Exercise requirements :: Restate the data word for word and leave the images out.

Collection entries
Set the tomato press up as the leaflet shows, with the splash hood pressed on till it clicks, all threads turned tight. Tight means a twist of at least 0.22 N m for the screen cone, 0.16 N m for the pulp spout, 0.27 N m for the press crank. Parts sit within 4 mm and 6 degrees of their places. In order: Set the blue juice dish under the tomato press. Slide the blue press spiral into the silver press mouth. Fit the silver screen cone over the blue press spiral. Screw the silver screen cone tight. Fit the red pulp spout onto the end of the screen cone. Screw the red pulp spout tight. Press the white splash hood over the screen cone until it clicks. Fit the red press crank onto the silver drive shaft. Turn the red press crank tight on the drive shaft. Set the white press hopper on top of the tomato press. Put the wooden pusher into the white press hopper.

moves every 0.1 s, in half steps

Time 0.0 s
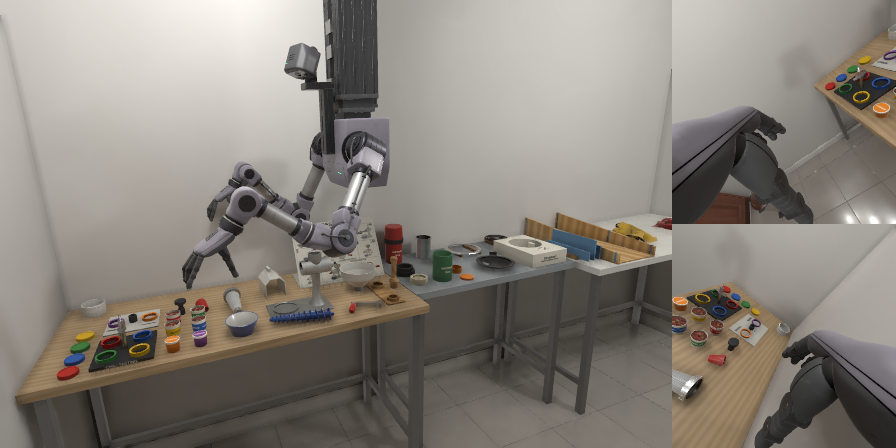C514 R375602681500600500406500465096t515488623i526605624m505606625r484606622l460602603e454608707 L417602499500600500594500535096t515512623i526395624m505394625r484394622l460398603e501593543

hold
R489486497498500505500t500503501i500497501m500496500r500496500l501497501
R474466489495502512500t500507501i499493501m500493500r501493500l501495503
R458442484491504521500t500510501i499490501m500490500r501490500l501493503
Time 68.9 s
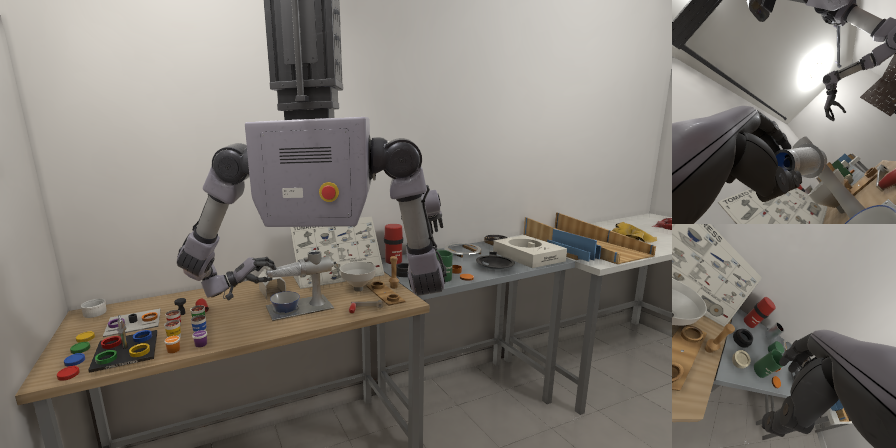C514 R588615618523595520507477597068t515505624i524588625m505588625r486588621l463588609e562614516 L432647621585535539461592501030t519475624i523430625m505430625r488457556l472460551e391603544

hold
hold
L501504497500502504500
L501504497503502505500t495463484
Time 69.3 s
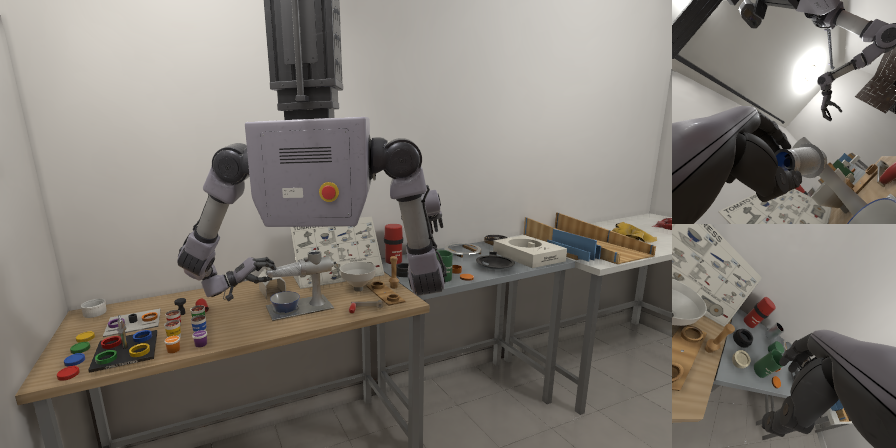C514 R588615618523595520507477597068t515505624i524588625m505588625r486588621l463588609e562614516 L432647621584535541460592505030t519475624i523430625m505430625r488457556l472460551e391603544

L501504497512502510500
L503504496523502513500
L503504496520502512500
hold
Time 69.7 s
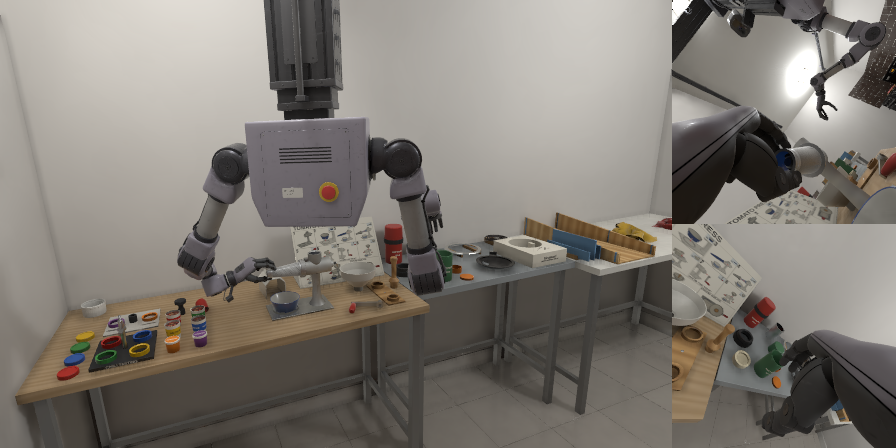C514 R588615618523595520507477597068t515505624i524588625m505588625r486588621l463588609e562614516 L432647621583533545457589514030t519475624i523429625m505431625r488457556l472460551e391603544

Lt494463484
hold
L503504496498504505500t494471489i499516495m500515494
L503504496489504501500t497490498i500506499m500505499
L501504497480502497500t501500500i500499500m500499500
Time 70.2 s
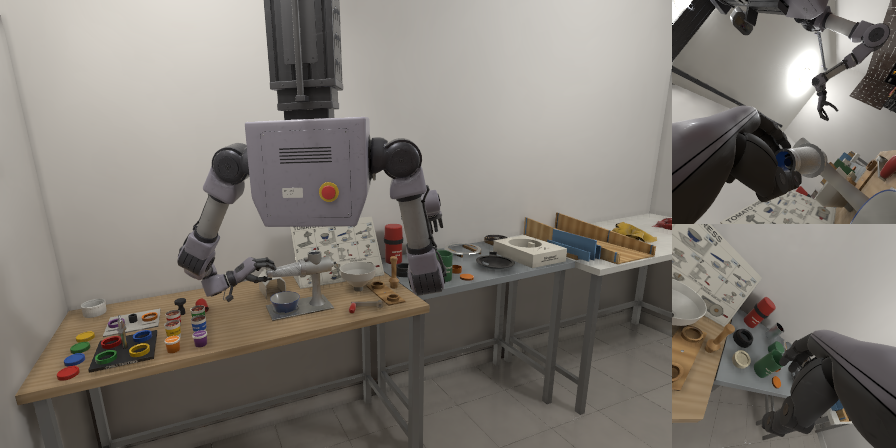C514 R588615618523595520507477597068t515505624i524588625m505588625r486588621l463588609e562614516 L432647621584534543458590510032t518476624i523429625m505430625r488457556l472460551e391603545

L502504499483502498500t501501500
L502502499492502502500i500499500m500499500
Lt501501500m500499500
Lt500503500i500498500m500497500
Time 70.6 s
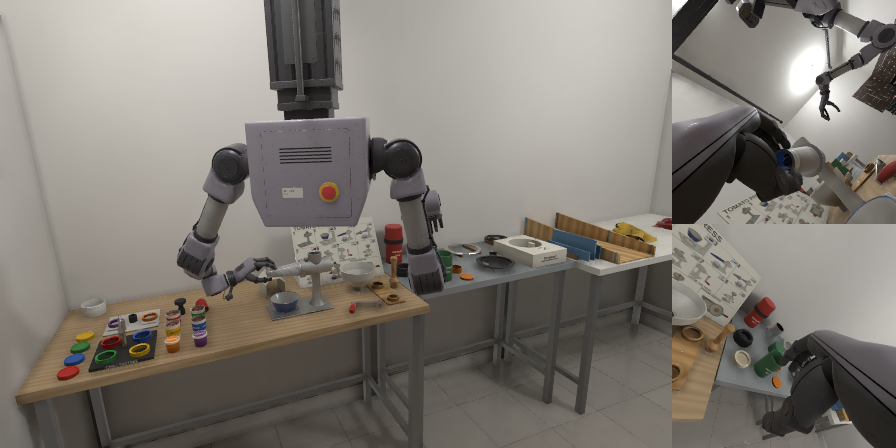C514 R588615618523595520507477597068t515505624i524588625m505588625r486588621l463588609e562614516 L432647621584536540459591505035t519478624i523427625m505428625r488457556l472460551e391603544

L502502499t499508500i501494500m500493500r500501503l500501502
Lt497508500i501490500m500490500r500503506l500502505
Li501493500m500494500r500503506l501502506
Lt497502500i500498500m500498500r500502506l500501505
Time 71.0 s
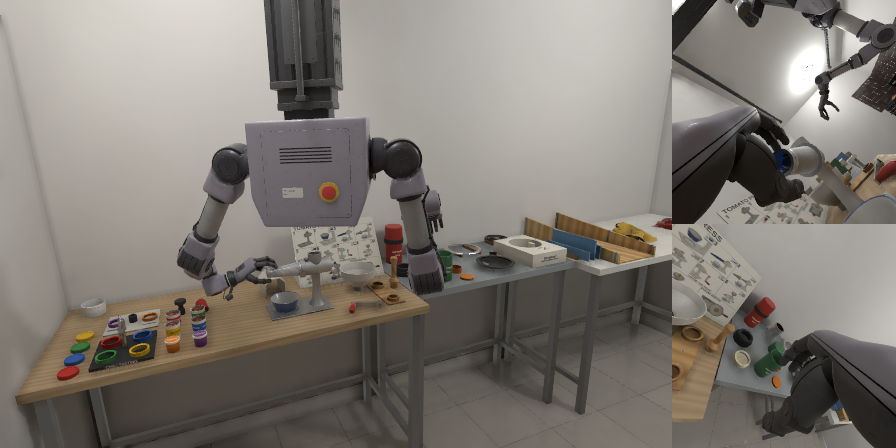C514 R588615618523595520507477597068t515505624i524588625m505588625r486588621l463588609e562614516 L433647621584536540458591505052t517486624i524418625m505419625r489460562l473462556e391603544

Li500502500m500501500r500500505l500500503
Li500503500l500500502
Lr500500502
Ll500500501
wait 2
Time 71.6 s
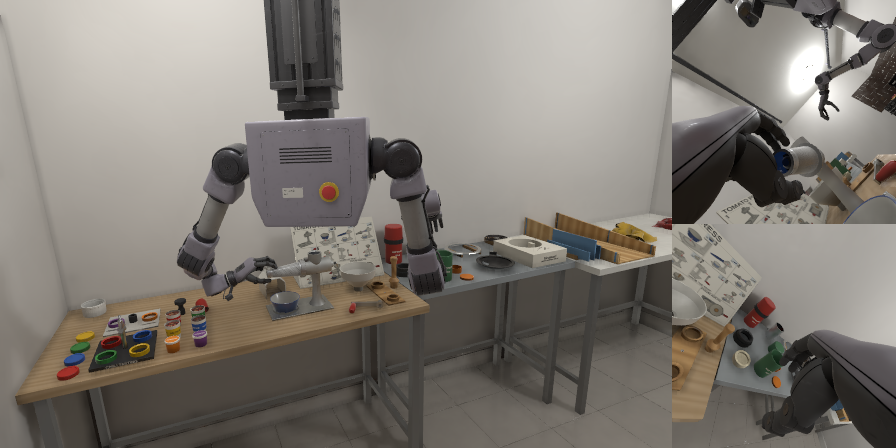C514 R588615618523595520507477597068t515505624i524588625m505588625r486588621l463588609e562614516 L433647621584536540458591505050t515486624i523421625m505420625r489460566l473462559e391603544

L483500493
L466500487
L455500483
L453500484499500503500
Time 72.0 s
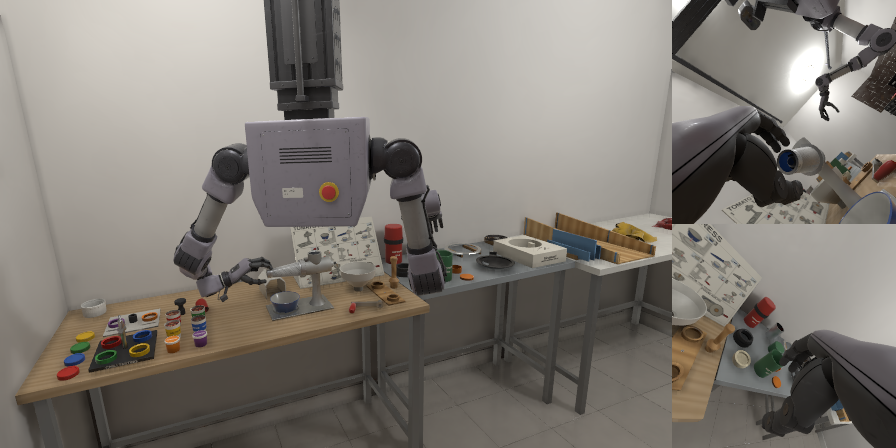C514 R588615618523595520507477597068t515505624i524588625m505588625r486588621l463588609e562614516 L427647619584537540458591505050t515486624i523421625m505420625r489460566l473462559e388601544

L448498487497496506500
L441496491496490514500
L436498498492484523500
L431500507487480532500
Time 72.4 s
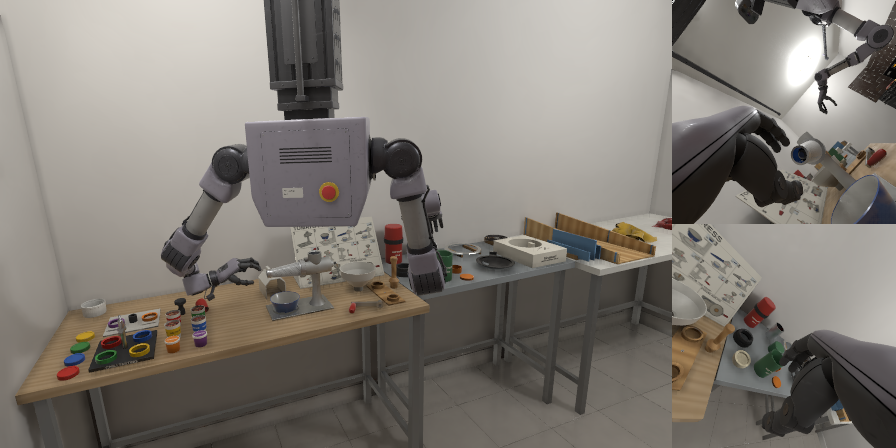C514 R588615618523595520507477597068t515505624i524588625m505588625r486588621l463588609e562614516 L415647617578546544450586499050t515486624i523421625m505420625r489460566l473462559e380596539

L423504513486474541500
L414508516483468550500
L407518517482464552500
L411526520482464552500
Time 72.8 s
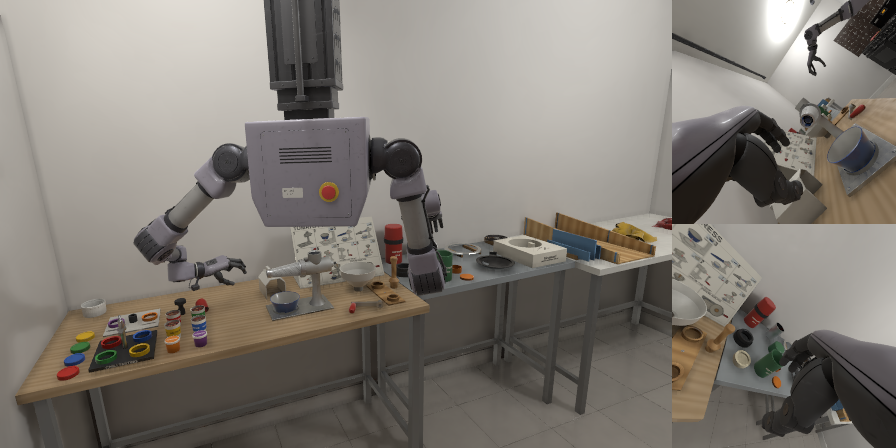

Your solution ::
Set the tomato press up as the leaflet shows, with the splash hood pressed on till it clicks, all threads turned tight. Tight means a twist of at least 0.22 N m for the screen cone, 0.16 N m for the pulp spout, 0.27 N m for the press crank. Parts sit within 4 mm and 6 degrees of their places. In order: Set the blue juice dish under the tomato press. Slide the blue press spiral into the silver press mouth. Fit the silver screen cone over the blue press spiral. Screw the silver screen cone tight. Fit the red pulp spout onto the end of the screen cone. Screw the red pulp spout tight. Press the white splash hood over the screen cone until it clicks. Fit the red press crank onto the silver drive shaft. Turn the red press crank tight on the drive shaft. Set the white press hopper on top of the tomato press. Put the wooden pusher into the white press hopper.

moves every 0.1 s, in half steps

Time 0.0 s
C514 R375602681500600500406500465096t515488623i526605624m505606625r484606622l460602603e454608707 L417602499500600500594500535096t515512623i526395624m505394625r484394622l460398603e501593543

hold
R489486497498500505500t500503501i500497501m500496500r500496500l501497501
R474466489495502512500t500507501i499493501m500493500r501493500l501495503
R458442484491504521500t500510501i499490501m500490500r501490500l501493503
Time 68.9 s
C514 R588615618523595520507477597068t515505624i524588625m505588625r486588621l463588609e562614516 L432647621585535539461592501030t519475624i523430625m505430625r488457556l472460551e391603544

hold
hold
L501504497500502504500
L501504497503502505500t495463484
Time 69.3 s
C514 R588615618523595520507477597068t515505624i524588625m505588625r486588621l463588609e562614516 L432647621584535541460592505030t519475624i523430625m505430625r488457556l472460551e391603544

L501504497512502510500
L503504496523502513500
L503504496520502512500
hold
Time 69.7 s
C514 R588615618523595520507477597068t515505624i524588625m505588625r486588621l463588609e562614516 L432647621583533545457589514030t519475624i523429625m505431625r488457556l472460551e391603544

Lt494463484
hold
L503504496498504505500t494471489i499516495m500515494
L503504496489504501500t497490498i500506499m500505499
L501504497480502497500t501500500i500499500m500499500
Time 70.2 s
C514 R588615618523595520507477597068t515505624i524588625m505588625r486588621l463588609e562614516 L432647621584534543458590510032t518476624i523429625m505430625r488457556l472460551e391603545

L502504499483502498500t501501500
L502502499492502502500i500499500m500499500
Lt501501500m500499500
Lt500503500i500498500m500497500
Time 70.6 s
C514 R588615618523595520507477597068t515505624i524588625m505588625r486588621l463588609e562614516 L432647621584536540459591505035t519478624i523427625m505428625r488457556l472460551e391603544

L502502499t499508500i501494500m500493500r500501503l500501502
Lt497508500i501490500m500490500r500503506l500502505
Li501493500m500494500r500503506l501502506
Lt497502500i500498500m500498500r500502506l500501505
Time 71.0 s
C514 R588615618523595520507477597068t515505624i524588625m505588625r486588621l463588609e562614516 L433647621584536540458591505052t517486624i524418625m505419625r489460562l473462556e391603544

Li500502500m500501500r500500505l500500503
Li500503500l500500502
Lr500500502
Ll500500501
wait 2
Time 71.6 s
C514 R588615618523595520507477597068t515505624i524588625m505588625r486588621l463588609e562614516 L433647621584536540458591505050t515486624i523421625m505420625r489460566l473462559e391603544

L483500493
L466500487
L455500483
L453500484499500503500
Time 72.0 s
C514 R588615618523595520507477597068t515505624i524588625m505588625r486588621l463588609e562614516 L427647619584537540458591505050t515486624i523421625m505420625r489460566l473462559e388601544

L448498487497496506500
L441496491496490514500
L436498498492484523500
L431500507487480532500
Time 72.4 s
C514 R588615618523595520507477597068t515505624i524588625m505588625r486588621l463588609e562614516 L415647617578546544450586499050t515486624i523421625m505420625r489460566l473462559e380596539

L423504513486474541500
L414508516483468550500
L407518517482464552500
L411526520482464552500
Time 72.8 s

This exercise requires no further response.